The example above with this substitution:

const s = new PrivateName();
const &::state = Object.freeze({
  __proto__: s,
  get(key) {
    console.log(`getting ${key}`);
    return s.get(key);
  }
});  

class Foo {
  constructor(x) {
    &::state.init(this, 8);  // now must be manual
    this::state = x;
  }
  update(other) {
    this::state = other::state;
  }
  gimmeSpecialAccess() {
    return &::state;
  }
}

const f = new Foo(9);
f::state = 10;
const &::access = f.gimmeSpecialAccess();
f::access = 11;

However, we still need something prettier than &::. One possibility is to use the identifier directly as a variable name, with the touchy implication that declaring #state also implicitly declares state. This brings us close to @zenparsing 's original :: proposal.

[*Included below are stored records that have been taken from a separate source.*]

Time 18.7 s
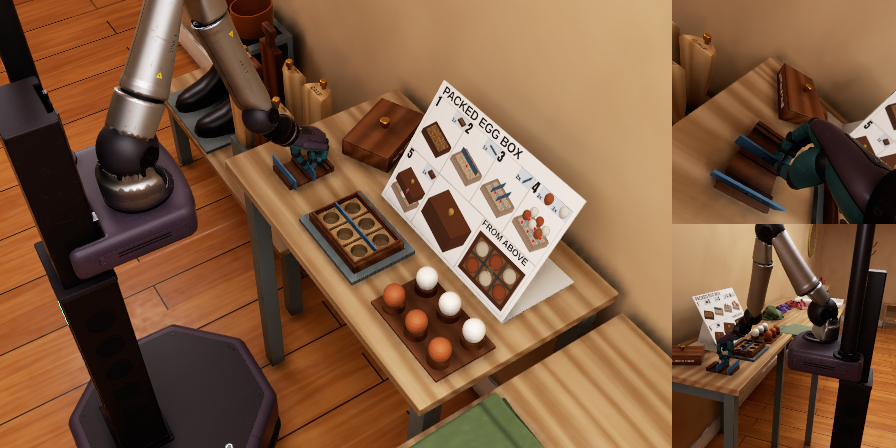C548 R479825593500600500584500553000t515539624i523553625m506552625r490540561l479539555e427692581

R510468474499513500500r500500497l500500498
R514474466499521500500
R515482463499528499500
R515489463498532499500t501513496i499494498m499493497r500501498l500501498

const s = new PrivateName();
const state = Object.freeze({
  __proto__: s,
  get(key) {
    console.log(`getting ${key}`);
    return s.get(key);
  }
});  

class Foo {
  constructor(x) {
    state.init(this, 8);  // now must be manual
    this::state = x;
  }
  update(other) {
    this::state = other::state;
  }
  gimmeSpecialAccess() {
    return state;
  }
}

const f = new Foo(9);
f::state = 10;
const access = f.gimmeSpecialAccess();
f::access = 11;

This first class nature just works across membranes:

class Foo {
  ::state = 8;
  constructor(x) {
    this::state = x;
  }
  update(other) {
    this::state = other::state;
  }
  gimmeSpecialAccess() {
    return state;
  }
}

const blueF = new Foo(9);
const yellowF = membrane(blueF, ...);
const yellowState = yellowF.gimmeSpecialAccess();
yellowF::yellowState = 12;

Data Binding?

This would be exactly as friendly or unfriendly to data binding as manual use of WeakMaps for state currently is. Any data binding approach that can keep track of state by separately wrapping a WeakMap can instead separately wrap a PrivateName.

Decorators

Decorators would simply use these PrivateNames as the reified PrivateNamnes they need. We would preserve the rule that only a field decorator gets the PrivateName for that field declaration. The class decorator still does not get any of the PrivateNames for its fields.

Object literals

When we declare the PrivateName manually, we then have to do the init of class instances manually, because there's no syntax there that expands to call to init by itself. For object literals, the situation is reversed. There's no natural place for a syntax for declaring a PrivateName. But the property definition is a perfect place for syntax that expands to a call to init

const state = new PrivateName();

const obj = Object.freeze({
  ::state: 8,
  update(other) {
    this::state = other::state;
  }
});

expands to

const state = new PrivateName();

const obj = Object.freeze({
  update(other) {
    state.set(this, state.get(other));
  }
});
state.init(obj, 8);

All these mechanisms would now apply across the language uniformly, rather than being stuck in classes alone.